Sleep apnea conditions in multiple myeloma-resistant mice caused aggressive and lethal tumors
Wednesday, April 24, 2019

Researchers at the University of Iowa have discovered a link between sleep apnea and multiple myeloma, a deadly blood cancer, that could lead to earlier and more effective treatment of the disease.

Mahmoud Ali, the study’s lead author and a postdoctoral researcher at the UI, says the findings provide a better understanding of how sleep apnea may drive multiple myeloma.

mahmoud ali
Mahmoud Ali

“Multiple myeloma is a serious type of cancer, and it’s incurable right now,” says Ali. “We’re trying to look at what could be a modifiable factor so we can prevent or decrease the risk of people developing the cancer.”

Multiple myeloma is a cancer in plasma cells, which are an important part of the immune system. As the cancer progresses, it collects in bone marrow and destroys the solid parts of bones. It is expected to be the 10th deadliest cancer among Iowa women in 2019, according to this year’s Cancer in Iowa report published by the UI College of Public Health.

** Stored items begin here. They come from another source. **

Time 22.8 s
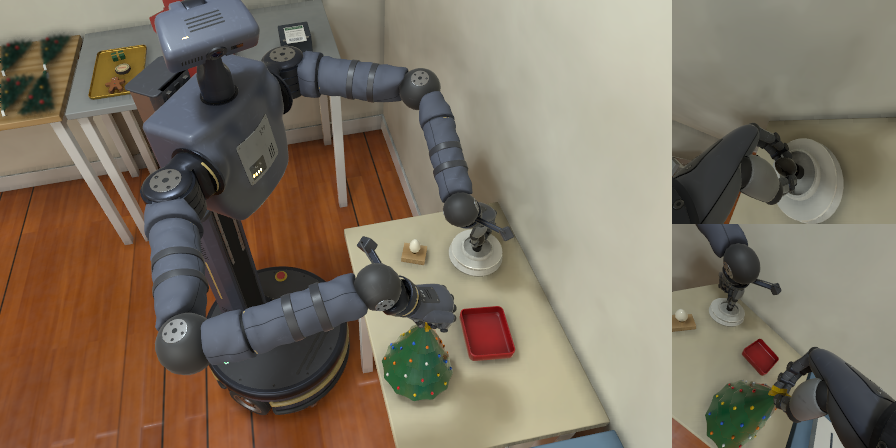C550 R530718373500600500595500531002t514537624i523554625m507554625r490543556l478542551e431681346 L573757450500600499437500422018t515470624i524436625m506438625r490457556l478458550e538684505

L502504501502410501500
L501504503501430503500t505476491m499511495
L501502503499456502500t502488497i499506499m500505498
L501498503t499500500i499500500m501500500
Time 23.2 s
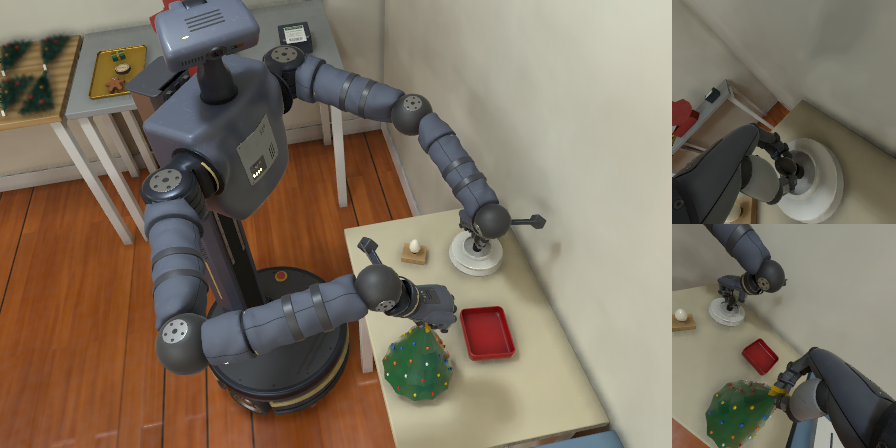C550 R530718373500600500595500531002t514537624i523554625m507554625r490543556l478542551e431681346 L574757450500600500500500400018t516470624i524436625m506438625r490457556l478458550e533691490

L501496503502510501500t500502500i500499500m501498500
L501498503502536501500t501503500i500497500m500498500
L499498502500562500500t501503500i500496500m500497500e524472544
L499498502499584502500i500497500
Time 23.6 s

Melissa Bates, an assistant professor of health and human physiology and principal investigator on the study, says previous research has shown a link between obesity and multiple myeloma. Studies also have suggested that sleep apnea—a condition common in people who are obese—increases the risk of dying from cancer. But while previous research looked at solid cancers such as lung, breast, and colon cancer and sleep apnea, this study is the first to explore the link between sleep apnea and multiple myeloma.

melissa bates
Melissa Bates

Specifically, the study examined how gene mutations and sleep apnea cooperate to drive the cancer by using specially bred laboratory mice that are resistant to multiple myeloma. Researchers injected the mice with malignant mouse multiple myeloma cells. Those mice were then put into an environment simulating the effects of sleep apnea.

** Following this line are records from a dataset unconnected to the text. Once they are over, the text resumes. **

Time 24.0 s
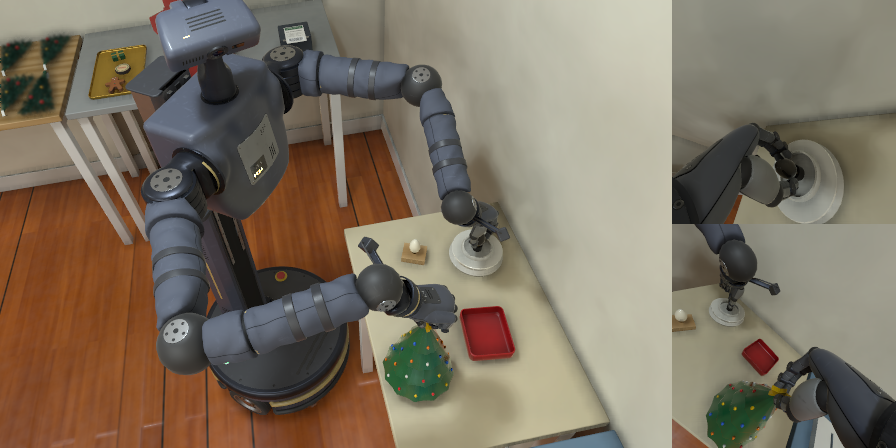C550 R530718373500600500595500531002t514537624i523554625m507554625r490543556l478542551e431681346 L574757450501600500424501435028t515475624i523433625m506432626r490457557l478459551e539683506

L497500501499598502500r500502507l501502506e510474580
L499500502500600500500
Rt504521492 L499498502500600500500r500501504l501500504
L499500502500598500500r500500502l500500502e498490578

About 70 percent of the myeloma-resistant mice developed the disease after being exposed to the sleep apnea conditions. Furthermore, the cancer cells were primarily found in the bone marrow of the mice exposed to sleep apnea. In humans, multiple myeloma weakens bones, and people with the disease are affected by bone pain and fractures.

Researchers say the findings suggest sleep apnea may be a risk factor that doctors should ask patients about.

michael tomasson
Michael Tomasson

“In the near term, if someone has myeloma or a pre-myeloma condition, we really should be asking them about sleep apnea and sleep-disordered breathing,” says Michael Tomasson, professor of internal medicine in the Division of Hematology, Oncology and Blood and Marrow Transplantation at the UI and a researcher on the study. “Treating sleep apnea might be something we could do more to reduce the risk of getting myeloma or to increase the effectiveness of treating the disease.”

Bates says the findings also give cancer patients a way to play an active role in their treatment by addressing their sleep apnea.

“It’s potentially a very potent driver of cancer aggression,” she says. “It’s so simple. It had such a profound impact, but it’s potentially so treatable.”

Researchers are now working with multiple myeloma patients at University of Iowa Hospitals & Clinics to track sleep apnea and see how addressing the sleep disorder influences their response to chemotherapy, symptoms from the disease, and survival rate.

“It’s really exciting to be able to contribute in that way,” Bates says. “We know the Holden Comprehensive Cancer Center is the best place in Iowa to get treatment for cancer. To see our study is potentially giving new options to help people is really rewarding.”

The study, “Chronic Intermittent Hypoxia Enhances Disease Progression in Myeloma-resistant Mice,” was published in the American Journal of Physiology, Integrative and Comparative Physiology in March. The study was funded by a grant from the American Cancer Society administered by Holden Comprehensive Cancer Center. 

Co-authors of the study are Chakrapani Tripathi, Hongwei Xu, and Fenghuang Zhan from the UI Department of Internal Medicine, Hematology and Oncology Division; Sandeep Kowkuntla and Derick J. Delloro from the UI Department of Health and Human Physiology; Siegfried Janz from the UI Department of Pathology; Deep Hathi from the Washington University Department of Radiology; and Csaba Galambos from the University of Colorado School of Medicine and Children’s Hospital Department of Pathology and Laboratory Science.